Week na week regent het noodoproepen en alarmsignalen over ons onderwijs. Wat we nodig hebben is een doortastend plan van aanpak.
Is het niet de kwaliteit die achteruitgaat, dan is het wel het lerarentekort dat de pan uit swingt, het schrijnende tekort aan werkingsmiddelen, capaciteitstekorten in grootsteden en ga zo maar door. Dit mogen we niet langer met lede ogen aanzien.
Er worden wel met de regelmaat van de klok bijkomende maatregelen getroffen, maar het ontbreekt vooralsnog aan een langetermijnvisie over hoe we het tij nu eindelijk gaan kunnen keren. We hebben geen nood aan symbolische trofeeën, wel aan een doortastend plan van aanpak over hoeveel punten we terug willen stijgen in PISA tegen 2030 en hoe we 8.000 mensen willen overtuigen om leerkracht te worden tegen 2025.

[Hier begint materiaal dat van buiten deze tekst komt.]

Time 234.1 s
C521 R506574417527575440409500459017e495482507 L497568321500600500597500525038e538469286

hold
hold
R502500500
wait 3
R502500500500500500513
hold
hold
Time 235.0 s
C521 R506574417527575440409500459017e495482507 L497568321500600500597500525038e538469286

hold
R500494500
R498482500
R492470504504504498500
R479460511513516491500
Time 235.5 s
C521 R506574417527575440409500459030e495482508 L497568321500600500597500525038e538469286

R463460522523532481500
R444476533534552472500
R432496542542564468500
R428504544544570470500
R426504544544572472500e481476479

Groot leerverlies, lager bbp
Want waar het écht om gaat is niet alleen de individuele toekomst van onze jongeren, ook de economische sleutel van onze regio dreigt te breken. Niet voor niks zijn wij des te meer gealarmeerd wanneer we de cijfers zien die het Planbureau deze week bekendmaakte.

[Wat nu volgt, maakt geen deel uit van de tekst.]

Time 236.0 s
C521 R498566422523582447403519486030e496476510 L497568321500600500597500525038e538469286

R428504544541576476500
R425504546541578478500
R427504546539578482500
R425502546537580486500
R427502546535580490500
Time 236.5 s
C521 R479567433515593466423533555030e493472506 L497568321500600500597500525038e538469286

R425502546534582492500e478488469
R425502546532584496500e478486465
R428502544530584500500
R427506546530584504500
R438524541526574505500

Op basis van recente gegevens wordt het leerverlies tussen maart 2020 en juni 2021 geraamd op 53% van de verworven kennis van een normaal schooljaar. OESO schattingen tonen aan dat dit leerverlies van een half jaar bij enkel deze leerlingen het bbp met 2,2% doet dalen.
Hybride loopbanen
Ondernemingen willen actief bijdragen door intensief samen te werken mét onderwijsinstellingen. Aandacht voor ondernemingsgericht onderwijs moet doordringen tot op het strategische beleidsniveau van de school zelf. En de overheid moet belemmeringen wegwerken, zoals de rigiditeit van de personeelsregelgeving.
Het is alvast positief dat de onderwijsverstrekkers zich aansluiten bij ons pleidooi voor een modernisering van het personeelsstatuut waarbij leerkrachten een pakket kunnen krijgen dat kan variëren in meer hybride loopbanen. Een meer modern en flexibel HR-beleid waarbij ook mensen uit andere sectoren kunnen aangetrokken worden en een competitieve verloning kunnen krijgen.

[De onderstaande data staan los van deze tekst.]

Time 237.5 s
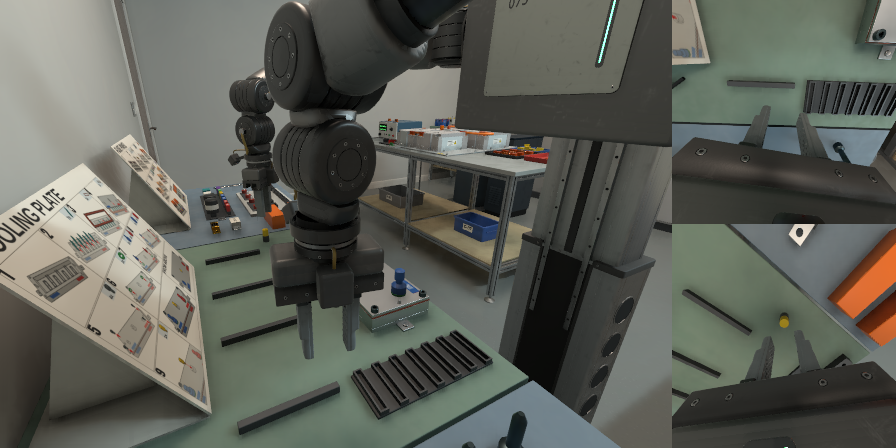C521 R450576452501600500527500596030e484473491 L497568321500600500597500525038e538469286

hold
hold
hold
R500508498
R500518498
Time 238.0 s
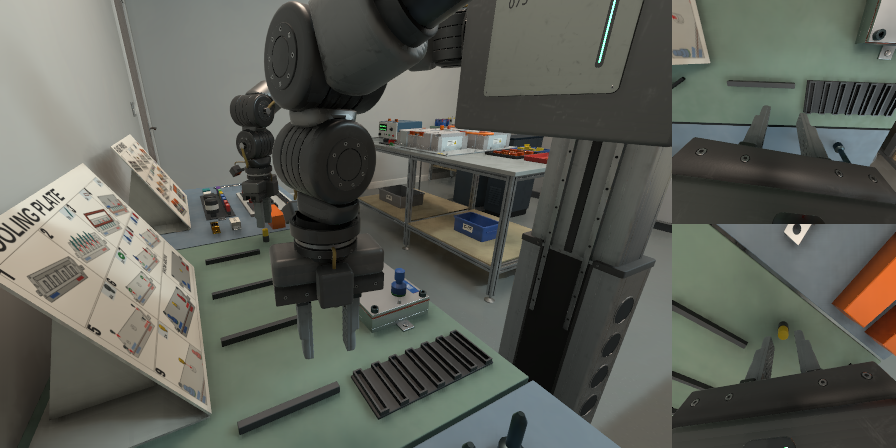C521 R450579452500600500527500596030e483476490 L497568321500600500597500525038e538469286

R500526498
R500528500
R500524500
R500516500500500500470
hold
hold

Samenwerken rond infrastructuur
De aangekondigde proeftuinen waarbij zo’n regelluw kader wordt gecreëerd is daarvoor een goede eerste stap. Het initiatief kan rekenen op veel enthousiasme zowel vanuit ondernemend Vlaanderen als vanuit het onderwijsveld, maar men moet hierin nog verder durven te gaan.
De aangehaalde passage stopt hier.